Quality Metrics

Good compression must produce transparent quality

In video coding, transparency is when the compressed result is perceptually identical to the uncompressed source.

But the challenge is how to measure transparency.

Today the most reliable way is by doing subjective experiments: asking humans to rate the quality of videos on a scale of 1 (poor) to 5 (excellent). Taking the average of these ratings gives the so-called Mean Opinion Score (MOS).

MOS measurements take much time, cost a lot, and are hard to repeat. Plus, can’t embed real-time quality management systems or automated design processes.

We need algorithms that measure video quality in real-time and give reliable metrics for all kinds of content and distribution networks. One that works for 5G may not do well for content editing on the cloud.

There are currently two types of video quality metrics.

First, full-reference (FR) metrics need the original uncompressed video. This is simply not available in many real-time applications, though it’s useful for lab experiments whenever subjective tests are not practical (due to time and cost limitations).

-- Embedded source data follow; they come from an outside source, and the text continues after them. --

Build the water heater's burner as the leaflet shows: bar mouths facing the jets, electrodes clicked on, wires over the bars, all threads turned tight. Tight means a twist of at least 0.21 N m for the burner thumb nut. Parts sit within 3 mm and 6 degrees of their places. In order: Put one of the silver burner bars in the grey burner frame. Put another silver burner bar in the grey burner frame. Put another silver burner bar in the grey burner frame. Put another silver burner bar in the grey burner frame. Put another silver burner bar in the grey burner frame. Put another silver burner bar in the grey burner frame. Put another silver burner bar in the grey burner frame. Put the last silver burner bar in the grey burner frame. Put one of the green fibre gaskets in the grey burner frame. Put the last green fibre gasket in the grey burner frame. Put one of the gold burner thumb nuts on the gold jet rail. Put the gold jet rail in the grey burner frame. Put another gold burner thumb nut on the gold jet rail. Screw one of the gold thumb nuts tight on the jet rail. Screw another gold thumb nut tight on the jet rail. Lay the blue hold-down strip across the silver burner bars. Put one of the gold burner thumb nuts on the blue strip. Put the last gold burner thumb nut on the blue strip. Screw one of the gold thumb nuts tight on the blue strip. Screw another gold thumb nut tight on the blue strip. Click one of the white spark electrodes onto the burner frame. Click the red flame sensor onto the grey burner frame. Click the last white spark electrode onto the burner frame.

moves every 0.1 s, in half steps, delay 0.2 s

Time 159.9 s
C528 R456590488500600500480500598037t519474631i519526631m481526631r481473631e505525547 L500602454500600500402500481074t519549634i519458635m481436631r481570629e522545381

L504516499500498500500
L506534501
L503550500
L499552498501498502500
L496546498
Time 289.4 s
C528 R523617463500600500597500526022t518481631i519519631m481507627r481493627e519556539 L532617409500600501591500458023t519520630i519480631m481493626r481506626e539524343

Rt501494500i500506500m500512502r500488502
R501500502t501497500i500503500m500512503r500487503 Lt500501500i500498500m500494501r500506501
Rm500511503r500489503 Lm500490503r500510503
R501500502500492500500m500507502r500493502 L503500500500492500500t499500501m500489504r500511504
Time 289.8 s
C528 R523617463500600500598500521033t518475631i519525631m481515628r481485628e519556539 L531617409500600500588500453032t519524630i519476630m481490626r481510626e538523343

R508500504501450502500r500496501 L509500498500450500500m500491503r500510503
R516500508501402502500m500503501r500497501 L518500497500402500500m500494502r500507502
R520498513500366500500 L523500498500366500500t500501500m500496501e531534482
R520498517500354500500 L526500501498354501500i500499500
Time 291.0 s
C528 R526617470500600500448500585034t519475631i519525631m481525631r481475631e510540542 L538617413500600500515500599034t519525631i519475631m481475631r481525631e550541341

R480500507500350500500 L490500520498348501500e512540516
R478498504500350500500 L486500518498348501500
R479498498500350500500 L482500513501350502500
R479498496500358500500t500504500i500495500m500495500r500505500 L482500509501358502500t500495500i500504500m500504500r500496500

Second type is no-reference (NR) video quality metrics. There are quite a few for still images, yet none with adequate performance for video. The problem is NR metrics adopted from still imaging don’t work well for temporal artifacts like motion jerkiness or “mosquito” effects.

RayShaper researchers are using AI algorithms to develop NR metrics for video. Deep convolutional neural networks are used to extract features from compressed content. Selected features in both spatial and temporal characteristics are then used to measure perceived quality. Our goal is to help cloud-based content producers and distributors provide transparent viewing quality.